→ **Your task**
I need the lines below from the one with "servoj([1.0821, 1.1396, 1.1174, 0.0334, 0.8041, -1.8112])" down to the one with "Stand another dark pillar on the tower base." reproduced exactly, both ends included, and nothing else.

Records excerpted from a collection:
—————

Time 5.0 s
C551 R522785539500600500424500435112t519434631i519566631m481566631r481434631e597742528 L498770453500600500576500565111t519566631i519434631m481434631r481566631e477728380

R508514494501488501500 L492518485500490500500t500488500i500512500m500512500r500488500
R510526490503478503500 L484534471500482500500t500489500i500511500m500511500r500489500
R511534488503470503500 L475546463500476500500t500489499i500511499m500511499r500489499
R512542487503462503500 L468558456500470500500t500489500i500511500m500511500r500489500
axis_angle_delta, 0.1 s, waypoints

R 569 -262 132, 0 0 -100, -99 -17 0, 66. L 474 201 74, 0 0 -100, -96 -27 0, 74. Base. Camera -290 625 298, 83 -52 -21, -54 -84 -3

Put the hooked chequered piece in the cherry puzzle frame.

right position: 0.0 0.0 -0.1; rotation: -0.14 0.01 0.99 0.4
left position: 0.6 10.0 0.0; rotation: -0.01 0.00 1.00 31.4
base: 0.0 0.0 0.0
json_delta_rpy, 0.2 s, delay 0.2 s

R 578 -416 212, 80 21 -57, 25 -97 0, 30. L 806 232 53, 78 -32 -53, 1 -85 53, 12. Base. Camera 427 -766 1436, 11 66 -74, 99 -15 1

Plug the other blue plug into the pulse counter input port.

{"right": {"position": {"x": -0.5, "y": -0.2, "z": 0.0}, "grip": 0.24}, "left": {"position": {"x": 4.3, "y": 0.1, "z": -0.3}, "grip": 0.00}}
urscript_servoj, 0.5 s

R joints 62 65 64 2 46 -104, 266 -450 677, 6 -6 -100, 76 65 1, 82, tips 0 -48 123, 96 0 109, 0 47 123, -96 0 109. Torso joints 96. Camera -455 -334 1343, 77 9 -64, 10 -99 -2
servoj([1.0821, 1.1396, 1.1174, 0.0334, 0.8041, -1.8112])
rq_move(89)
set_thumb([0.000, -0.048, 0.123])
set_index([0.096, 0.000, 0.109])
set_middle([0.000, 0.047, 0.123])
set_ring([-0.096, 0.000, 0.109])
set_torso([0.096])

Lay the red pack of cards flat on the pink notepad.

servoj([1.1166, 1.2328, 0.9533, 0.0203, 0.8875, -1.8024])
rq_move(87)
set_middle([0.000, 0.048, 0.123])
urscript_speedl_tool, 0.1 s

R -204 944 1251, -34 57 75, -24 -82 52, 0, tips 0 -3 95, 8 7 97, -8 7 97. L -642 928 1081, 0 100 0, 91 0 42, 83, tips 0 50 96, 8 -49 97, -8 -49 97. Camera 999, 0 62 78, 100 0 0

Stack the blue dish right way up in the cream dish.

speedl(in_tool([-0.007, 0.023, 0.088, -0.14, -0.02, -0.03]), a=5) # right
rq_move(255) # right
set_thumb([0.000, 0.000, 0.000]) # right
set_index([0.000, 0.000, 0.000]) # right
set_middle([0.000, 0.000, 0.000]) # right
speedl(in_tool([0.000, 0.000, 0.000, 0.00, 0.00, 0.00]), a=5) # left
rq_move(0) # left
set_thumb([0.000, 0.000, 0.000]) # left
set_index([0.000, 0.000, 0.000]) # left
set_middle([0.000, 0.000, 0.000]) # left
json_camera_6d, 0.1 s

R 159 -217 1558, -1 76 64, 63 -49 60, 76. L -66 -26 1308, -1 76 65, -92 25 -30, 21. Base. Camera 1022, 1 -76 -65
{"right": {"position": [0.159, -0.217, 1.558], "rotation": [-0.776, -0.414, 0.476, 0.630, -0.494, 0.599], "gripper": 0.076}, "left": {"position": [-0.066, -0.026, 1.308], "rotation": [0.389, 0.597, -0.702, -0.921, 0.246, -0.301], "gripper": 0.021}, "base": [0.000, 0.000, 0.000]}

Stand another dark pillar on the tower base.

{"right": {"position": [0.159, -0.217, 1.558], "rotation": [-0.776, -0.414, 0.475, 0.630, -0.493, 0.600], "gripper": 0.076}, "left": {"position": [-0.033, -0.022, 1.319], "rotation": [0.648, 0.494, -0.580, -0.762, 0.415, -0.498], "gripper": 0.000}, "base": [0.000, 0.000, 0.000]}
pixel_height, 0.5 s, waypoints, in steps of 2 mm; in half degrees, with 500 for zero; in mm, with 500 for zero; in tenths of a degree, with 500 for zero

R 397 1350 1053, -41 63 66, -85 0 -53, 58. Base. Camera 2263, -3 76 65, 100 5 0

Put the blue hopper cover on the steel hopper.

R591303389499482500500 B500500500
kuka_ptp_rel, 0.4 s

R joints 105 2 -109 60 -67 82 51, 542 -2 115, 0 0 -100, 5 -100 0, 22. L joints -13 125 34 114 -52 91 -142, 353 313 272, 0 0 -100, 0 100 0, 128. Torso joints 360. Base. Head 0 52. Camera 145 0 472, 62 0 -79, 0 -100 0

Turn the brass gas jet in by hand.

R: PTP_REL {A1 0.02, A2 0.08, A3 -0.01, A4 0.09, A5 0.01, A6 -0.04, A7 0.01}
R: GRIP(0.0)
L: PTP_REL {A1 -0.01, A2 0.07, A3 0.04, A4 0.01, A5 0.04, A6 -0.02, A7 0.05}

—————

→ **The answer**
servoj([1.0821, 1.1396, 1.1174, 0.0334, 0.8041, -1.8112])
rq_move(89)
set_thumb([0.000, -0.048, 0.123])
set_index([0.096, 0.000, 0.109])
set_middle([0.000, 0.047, 0.123])
set_ring([-0.096, 0.000, 0.109])
set_torso([0.096])

Lay the red pack of cards flat on the pink notepad.

servoj([1.1166, 1.2328, 0.9533, 0.0203, 0.8875, -1.8024])
rq_move(87)
set_middle([0.000, 0.048, 0.123])
urscript_speedl_tool, 0.1 s

R -204 944 1251, -34 57 75, -24 -82 52, 0, tips 0 -3 95, 8 7 97, -8 7 97. L -642 928 1081, 0 100 0, 91 0 42, 83, tips 0 50 96, 8 -49 97, -8 -49 97. Camera 999, 0 62 78, 100 0 0

Stack the blue dish right way up in the cream dish.

speedl(in_tool([-0.007, 0.023, 0.088, -0.14, -0.02, -0.03]), a=5) # right
rq_move(255) # right
set_thumb([0.000, 0.000, 0.000]) # right
set_index([0.000, 0.000, 0.000]) # right
set_middle([0.000, 0.000, 0.000]) # right
speedl(in_tool([0.000, 0.000, 0.000, 0.00, 0.00, 0.00]), a=5) # left
rq_move(0) # left
set_thumb([0.000, 0.000, 0.000]) # left
set_index([0.000, 0.000, 0.000]) # left
set_middle([0.000, 0.000, 0.000]) # left
json_camera_6d, 0.1 s

R 159 -217 1558, -1 76 64, 63 -49 60, 76. L -66 -26 1308, -1 76 65, -92 25 -30, 21. Base. Camera 1022, 1 -76 -65
{"right": {"position": [0.159, -0.217, 1.558], "rotation": [-0.776, -0.414, 0.476, 0.630, -0.494, 0.599], "gripper": 0.076}, "left": {"position": [-0.066, -0.026, 1.308], "rotation": [0.389, 0.597, -0.702, -0.921, 0.246, -0.301], "gripper": 0.021}, "base": [0.000, 0.000, 0.000]}

Stand another dark pillar on the tower base.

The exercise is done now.